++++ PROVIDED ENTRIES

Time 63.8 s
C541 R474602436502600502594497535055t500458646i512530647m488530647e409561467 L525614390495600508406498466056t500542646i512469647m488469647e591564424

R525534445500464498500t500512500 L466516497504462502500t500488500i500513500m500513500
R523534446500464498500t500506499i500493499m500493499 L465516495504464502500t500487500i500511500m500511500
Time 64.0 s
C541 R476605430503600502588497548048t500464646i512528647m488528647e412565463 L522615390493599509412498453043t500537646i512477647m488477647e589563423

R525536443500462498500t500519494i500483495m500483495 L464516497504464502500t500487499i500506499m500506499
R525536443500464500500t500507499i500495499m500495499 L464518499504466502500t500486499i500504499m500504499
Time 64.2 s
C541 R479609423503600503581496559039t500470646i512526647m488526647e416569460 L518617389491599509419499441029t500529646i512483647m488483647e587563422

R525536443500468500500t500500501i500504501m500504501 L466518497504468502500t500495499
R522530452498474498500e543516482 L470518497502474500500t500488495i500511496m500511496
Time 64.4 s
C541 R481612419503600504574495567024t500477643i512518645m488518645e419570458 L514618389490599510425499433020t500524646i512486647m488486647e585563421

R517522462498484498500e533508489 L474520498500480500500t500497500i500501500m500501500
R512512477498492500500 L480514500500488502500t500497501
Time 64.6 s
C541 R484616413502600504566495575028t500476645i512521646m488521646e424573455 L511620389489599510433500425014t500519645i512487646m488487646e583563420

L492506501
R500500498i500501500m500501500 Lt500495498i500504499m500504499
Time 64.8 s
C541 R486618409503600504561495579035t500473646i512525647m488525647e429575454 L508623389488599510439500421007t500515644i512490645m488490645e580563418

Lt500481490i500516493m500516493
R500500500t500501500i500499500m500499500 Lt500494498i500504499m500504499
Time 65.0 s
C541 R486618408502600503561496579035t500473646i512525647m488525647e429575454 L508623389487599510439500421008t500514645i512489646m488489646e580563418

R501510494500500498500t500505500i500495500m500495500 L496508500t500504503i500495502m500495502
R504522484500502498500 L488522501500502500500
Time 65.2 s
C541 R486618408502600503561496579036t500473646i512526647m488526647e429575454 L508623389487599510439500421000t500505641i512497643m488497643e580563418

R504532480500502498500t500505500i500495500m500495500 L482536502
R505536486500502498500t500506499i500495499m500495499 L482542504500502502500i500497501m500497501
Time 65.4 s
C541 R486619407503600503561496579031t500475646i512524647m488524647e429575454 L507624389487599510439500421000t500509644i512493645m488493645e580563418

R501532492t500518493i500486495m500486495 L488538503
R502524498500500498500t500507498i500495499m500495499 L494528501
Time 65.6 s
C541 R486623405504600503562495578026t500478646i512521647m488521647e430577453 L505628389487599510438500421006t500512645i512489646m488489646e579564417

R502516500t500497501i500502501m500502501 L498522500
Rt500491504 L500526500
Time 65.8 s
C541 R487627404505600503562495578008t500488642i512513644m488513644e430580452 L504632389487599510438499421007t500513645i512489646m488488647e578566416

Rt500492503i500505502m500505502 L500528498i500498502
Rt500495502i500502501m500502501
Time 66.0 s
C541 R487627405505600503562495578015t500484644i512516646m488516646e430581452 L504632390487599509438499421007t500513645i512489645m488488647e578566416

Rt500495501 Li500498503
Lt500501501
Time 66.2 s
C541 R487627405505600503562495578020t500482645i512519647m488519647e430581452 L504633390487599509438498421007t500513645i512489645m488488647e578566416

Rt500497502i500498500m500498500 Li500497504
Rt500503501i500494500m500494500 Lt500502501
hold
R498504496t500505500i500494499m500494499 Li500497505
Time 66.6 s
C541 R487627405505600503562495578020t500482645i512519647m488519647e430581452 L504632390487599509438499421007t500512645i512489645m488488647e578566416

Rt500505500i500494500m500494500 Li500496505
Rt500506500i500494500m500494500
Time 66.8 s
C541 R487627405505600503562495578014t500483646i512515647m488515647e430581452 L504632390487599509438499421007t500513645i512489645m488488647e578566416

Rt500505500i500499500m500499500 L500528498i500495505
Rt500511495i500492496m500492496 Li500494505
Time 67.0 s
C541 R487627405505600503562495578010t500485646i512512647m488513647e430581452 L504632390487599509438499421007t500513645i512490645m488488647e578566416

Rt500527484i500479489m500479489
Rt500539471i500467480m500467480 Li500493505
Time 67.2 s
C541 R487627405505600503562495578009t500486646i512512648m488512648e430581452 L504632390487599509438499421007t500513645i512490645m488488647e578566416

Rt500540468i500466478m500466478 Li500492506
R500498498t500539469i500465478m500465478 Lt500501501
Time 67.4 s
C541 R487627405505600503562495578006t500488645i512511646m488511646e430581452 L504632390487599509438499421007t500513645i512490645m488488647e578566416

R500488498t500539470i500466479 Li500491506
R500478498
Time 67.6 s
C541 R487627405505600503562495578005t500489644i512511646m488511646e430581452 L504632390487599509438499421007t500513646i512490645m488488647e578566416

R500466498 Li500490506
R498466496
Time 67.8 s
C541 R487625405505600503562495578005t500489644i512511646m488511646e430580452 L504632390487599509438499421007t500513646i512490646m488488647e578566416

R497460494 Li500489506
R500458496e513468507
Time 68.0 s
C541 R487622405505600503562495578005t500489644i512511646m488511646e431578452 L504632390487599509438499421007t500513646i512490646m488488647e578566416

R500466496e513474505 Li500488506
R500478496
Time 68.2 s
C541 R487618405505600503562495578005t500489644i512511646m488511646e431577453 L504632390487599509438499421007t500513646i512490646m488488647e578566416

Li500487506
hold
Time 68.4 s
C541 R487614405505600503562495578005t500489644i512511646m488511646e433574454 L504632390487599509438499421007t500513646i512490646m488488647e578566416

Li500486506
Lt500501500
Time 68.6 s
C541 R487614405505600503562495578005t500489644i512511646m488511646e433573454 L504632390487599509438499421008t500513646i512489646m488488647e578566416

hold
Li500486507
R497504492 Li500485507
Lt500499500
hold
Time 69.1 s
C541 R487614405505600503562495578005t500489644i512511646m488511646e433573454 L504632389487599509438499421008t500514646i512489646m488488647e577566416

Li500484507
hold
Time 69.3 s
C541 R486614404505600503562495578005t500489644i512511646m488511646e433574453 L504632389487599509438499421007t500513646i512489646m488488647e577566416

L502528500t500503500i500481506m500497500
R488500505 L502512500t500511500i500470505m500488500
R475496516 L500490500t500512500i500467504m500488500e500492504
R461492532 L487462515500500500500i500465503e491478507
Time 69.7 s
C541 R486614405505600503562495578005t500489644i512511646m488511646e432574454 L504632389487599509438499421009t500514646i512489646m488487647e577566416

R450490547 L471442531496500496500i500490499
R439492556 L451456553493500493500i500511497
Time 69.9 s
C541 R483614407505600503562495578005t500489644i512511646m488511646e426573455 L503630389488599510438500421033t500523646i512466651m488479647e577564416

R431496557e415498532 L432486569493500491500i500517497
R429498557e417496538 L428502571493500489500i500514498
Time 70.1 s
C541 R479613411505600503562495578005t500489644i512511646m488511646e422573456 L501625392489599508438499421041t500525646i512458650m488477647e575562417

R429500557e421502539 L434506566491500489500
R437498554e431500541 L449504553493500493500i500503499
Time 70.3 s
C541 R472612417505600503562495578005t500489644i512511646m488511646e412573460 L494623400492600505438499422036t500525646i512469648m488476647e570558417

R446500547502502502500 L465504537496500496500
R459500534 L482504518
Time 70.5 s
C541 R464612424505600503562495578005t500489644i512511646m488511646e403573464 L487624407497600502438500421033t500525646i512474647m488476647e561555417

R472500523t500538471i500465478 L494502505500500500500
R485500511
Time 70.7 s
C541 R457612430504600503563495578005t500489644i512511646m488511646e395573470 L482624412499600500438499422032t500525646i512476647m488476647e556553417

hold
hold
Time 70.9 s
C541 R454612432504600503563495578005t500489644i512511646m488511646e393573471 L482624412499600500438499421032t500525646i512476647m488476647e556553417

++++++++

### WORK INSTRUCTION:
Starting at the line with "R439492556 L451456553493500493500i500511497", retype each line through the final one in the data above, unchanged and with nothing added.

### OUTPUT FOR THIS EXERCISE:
R439492556 L451456553493500493500i500511497
Time 69.9 s
C541 R483614407505600503562495578005t500489644i512511646m488511646e426573455 L503630389488599510438500421033t500523646i512466651m488479647e577564416

R431496557e415498532 L432486569493500491500i500517497
R429498557e417496538 L428502571493500489500i500514498
Time 70.1 s
C541 R479613411505600503562495578005t500489644i512511646m488511646e422573456 L501625392489599508438499421041t500525646i512458650m488477647e575562417

R429500557e421502539 L434506566491500489500
R437498554e431500541 L449504553493500493500i500503499
Time 70.3 s
C541 R472612417505600503562495578005t500489644i512511646m488511646e412573460 L494623400492600505438499422036t500525646i512469648m488476647e570558417

R446500547502502502500 L465504537496500496500
R459500534 L482504518
Time 70.5 s
C541 R464612424505600503562495578005t500489644i512511646m488511646e403573464 L487624407497600502438500421033t500525646i512474647m488476647e561555417

R472500523t500538471i500465478 L494502505500500500500
R485500511
Time 70.7 s
C541 R457612430504600503563495578005t500489644i512511646m488511646e395573470 L482624412499600500438499422032t500525646i512476647m488476647e556553417

hold
hold
Time 70.9 s
C541 R454612432504600503563495578005t500489644i512511646m488511646e393573471 L482624412499600500438499421032t500525646i512476647m488476647e556553417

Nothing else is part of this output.